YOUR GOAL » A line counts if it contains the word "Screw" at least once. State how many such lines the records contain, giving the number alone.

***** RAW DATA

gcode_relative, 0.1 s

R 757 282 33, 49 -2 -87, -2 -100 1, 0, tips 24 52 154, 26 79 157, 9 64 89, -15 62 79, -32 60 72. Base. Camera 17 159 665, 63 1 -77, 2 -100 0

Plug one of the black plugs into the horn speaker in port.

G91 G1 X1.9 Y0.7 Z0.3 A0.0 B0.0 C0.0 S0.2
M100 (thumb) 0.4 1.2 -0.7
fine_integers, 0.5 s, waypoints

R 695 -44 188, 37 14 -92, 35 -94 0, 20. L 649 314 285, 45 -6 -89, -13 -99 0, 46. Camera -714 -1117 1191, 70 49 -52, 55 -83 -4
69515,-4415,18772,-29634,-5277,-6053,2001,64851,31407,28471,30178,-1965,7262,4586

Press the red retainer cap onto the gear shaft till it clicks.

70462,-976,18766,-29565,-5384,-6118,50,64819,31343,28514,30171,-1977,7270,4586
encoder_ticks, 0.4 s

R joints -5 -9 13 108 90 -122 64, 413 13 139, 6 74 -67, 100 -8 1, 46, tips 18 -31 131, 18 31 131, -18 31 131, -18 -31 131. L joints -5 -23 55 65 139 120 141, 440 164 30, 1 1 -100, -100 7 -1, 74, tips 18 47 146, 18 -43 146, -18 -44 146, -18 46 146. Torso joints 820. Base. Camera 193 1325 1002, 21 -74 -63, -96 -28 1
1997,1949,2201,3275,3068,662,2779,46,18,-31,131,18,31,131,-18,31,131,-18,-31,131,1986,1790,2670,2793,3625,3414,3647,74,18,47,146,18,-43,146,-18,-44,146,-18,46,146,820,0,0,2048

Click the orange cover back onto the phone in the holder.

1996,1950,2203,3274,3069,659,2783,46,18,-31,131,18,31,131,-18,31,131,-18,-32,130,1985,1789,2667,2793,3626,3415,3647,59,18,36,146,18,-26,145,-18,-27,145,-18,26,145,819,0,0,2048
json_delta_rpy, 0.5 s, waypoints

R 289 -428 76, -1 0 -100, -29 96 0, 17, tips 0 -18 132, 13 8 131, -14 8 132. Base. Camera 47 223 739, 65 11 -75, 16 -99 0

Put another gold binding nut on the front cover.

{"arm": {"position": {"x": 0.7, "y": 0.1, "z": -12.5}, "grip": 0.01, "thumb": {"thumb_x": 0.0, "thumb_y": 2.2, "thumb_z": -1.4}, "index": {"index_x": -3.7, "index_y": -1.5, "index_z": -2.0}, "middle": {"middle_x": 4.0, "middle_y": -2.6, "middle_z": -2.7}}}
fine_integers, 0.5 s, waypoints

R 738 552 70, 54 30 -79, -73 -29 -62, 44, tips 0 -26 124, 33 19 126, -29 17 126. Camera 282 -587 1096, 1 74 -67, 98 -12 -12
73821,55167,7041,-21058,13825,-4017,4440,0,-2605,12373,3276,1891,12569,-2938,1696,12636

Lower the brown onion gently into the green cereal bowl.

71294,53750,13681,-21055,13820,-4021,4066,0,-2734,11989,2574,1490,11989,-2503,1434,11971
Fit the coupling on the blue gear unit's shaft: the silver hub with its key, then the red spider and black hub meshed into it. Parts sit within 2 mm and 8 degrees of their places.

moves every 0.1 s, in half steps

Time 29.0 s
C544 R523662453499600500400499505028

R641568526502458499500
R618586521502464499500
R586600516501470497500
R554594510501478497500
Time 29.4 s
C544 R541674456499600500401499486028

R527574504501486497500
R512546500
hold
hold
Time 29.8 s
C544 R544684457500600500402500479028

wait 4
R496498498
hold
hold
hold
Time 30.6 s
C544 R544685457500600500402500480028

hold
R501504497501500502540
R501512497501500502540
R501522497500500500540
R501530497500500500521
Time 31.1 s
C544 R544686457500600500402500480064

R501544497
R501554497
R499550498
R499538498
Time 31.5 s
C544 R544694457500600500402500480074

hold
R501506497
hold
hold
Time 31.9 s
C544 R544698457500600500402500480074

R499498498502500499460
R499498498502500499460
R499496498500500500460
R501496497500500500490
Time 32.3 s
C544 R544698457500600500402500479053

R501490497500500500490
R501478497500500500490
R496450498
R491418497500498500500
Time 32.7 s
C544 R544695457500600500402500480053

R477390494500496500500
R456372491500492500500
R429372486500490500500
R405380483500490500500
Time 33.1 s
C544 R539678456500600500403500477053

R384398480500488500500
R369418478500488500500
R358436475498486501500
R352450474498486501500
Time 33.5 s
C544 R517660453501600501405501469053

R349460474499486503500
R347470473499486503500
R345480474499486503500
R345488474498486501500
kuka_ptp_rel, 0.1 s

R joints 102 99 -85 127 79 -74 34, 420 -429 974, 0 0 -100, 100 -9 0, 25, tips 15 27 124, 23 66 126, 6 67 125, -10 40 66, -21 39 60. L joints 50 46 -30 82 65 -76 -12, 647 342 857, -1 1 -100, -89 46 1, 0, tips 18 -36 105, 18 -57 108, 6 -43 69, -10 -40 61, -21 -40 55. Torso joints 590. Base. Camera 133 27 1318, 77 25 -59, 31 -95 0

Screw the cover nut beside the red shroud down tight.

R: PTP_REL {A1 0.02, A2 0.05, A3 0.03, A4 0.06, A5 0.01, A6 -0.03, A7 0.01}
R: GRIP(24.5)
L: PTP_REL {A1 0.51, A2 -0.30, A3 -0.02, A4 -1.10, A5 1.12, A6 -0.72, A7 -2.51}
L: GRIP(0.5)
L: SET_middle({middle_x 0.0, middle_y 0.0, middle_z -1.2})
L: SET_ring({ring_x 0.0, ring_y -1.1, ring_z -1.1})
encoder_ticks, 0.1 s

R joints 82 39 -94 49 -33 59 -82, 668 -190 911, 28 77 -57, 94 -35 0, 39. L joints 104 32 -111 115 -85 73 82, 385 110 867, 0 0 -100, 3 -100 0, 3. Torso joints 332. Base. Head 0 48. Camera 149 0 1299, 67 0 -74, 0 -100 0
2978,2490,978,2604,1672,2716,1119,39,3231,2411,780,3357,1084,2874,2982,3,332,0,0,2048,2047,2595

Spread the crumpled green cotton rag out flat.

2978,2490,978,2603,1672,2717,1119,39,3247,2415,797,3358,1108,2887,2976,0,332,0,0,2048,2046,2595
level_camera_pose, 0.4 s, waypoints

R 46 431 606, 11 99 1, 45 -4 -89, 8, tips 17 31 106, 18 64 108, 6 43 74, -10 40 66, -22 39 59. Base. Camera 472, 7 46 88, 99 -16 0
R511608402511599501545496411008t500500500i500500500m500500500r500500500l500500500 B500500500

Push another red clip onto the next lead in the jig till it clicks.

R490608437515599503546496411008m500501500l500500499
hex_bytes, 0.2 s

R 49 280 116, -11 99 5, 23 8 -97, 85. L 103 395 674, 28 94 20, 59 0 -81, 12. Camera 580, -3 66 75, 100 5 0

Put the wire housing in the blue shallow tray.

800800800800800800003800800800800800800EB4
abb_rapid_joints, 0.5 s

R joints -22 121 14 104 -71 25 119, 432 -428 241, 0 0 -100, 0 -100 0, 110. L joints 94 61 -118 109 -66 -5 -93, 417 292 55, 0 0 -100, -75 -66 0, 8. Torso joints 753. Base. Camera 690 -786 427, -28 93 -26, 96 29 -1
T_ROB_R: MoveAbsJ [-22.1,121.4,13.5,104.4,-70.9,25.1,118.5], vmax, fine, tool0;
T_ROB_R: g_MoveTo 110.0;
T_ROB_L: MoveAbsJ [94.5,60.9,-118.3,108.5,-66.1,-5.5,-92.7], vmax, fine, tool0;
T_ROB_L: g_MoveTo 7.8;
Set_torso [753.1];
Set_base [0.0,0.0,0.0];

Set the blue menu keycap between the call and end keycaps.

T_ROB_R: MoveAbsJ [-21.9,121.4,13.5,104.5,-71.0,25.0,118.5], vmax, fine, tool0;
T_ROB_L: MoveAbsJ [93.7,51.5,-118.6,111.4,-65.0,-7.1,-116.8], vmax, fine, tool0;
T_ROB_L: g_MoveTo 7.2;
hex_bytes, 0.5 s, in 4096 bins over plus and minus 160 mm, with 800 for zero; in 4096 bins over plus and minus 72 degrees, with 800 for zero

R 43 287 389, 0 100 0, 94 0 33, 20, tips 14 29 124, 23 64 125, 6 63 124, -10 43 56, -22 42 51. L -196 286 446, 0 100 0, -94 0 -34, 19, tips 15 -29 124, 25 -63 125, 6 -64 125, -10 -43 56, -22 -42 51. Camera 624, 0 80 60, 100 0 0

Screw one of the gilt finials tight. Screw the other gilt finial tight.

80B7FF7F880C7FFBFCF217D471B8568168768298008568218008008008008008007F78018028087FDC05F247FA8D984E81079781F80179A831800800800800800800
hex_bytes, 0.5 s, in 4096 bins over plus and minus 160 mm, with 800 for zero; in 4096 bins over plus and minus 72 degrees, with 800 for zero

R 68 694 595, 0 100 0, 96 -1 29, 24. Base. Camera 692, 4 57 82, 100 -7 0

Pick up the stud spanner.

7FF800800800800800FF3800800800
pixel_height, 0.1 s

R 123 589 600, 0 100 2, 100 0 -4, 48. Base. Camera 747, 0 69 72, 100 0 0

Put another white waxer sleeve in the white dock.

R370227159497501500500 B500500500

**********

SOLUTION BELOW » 2